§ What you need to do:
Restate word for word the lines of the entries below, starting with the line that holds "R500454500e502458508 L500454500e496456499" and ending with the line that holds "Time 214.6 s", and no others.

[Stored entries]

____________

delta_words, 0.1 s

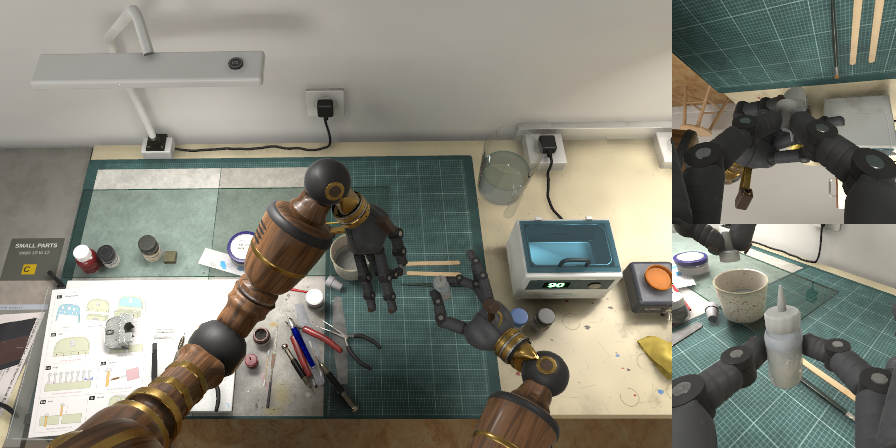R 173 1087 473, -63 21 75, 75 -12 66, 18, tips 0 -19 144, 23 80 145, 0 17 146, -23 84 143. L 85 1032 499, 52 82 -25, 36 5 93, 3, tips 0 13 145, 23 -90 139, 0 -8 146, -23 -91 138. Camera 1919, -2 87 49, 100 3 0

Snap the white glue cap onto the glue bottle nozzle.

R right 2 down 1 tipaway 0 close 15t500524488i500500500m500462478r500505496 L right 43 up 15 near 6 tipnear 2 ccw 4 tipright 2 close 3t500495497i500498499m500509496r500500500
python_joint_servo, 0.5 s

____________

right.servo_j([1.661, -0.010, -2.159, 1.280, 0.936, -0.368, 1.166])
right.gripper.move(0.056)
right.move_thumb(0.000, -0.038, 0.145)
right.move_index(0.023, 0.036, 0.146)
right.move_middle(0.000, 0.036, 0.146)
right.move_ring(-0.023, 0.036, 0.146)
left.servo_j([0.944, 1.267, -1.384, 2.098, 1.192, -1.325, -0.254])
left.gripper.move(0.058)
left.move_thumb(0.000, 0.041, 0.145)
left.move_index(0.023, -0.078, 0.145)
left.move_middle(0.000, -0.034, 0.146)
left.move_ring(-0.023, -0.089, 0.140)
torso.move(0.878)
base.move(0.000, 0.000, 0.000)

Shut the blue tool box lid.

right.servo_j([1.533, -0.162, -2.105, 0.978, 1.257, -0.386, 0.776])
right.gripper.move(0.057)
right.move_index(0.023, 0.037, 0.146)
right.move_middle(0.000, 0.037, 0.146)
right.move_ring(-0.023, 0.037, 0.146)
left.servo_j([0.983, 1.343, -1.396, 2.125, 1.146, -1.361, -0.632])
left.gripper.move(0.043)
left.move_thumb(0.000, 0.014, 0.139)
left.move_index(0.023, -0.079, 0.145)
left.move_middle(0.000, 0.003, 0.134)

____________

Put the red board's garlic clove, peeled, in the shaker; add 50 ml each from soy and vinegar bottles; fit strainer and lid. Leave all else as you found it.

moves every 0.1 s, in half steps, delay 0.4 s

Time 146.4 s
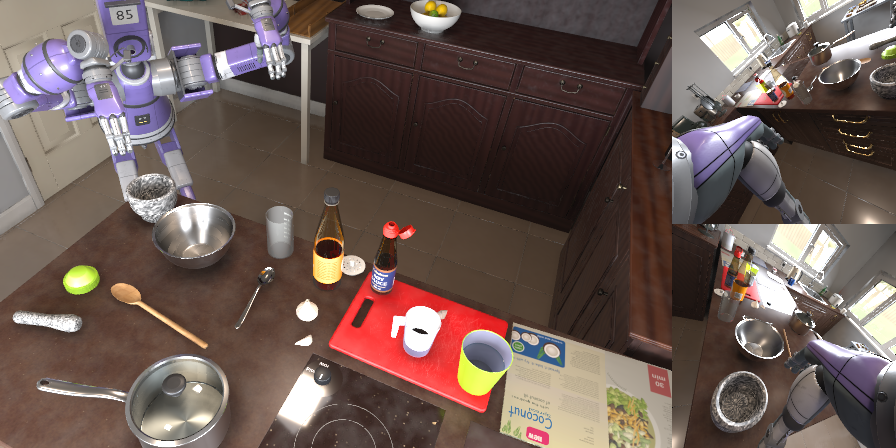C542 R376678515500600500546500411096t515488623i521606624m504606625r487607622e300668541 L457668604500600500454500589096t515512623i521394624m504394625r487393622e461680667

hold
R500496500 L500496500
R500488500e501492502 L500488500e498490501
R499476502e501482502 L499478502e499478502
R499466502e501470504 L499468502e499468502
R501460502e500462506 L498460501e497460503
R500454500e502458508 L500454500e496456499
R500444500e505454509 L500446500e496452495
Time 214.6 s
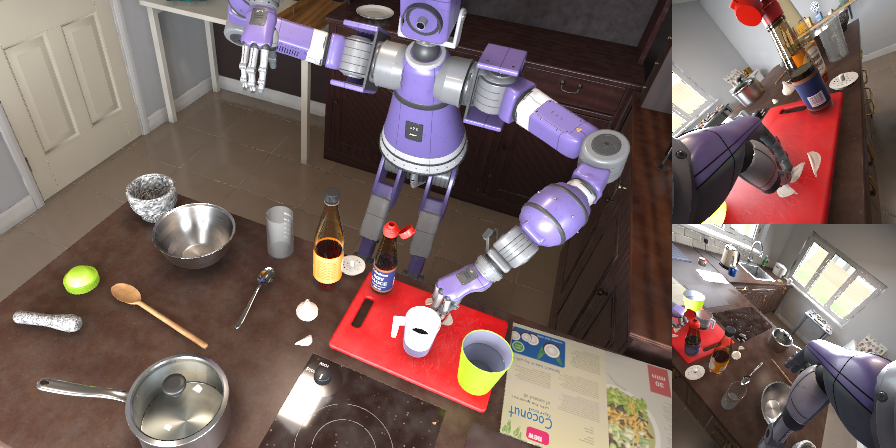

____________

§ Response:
R500454500e502458508 L500454500e496456499
R500444500e505454509 L500446500e496452495
Time 214.6 s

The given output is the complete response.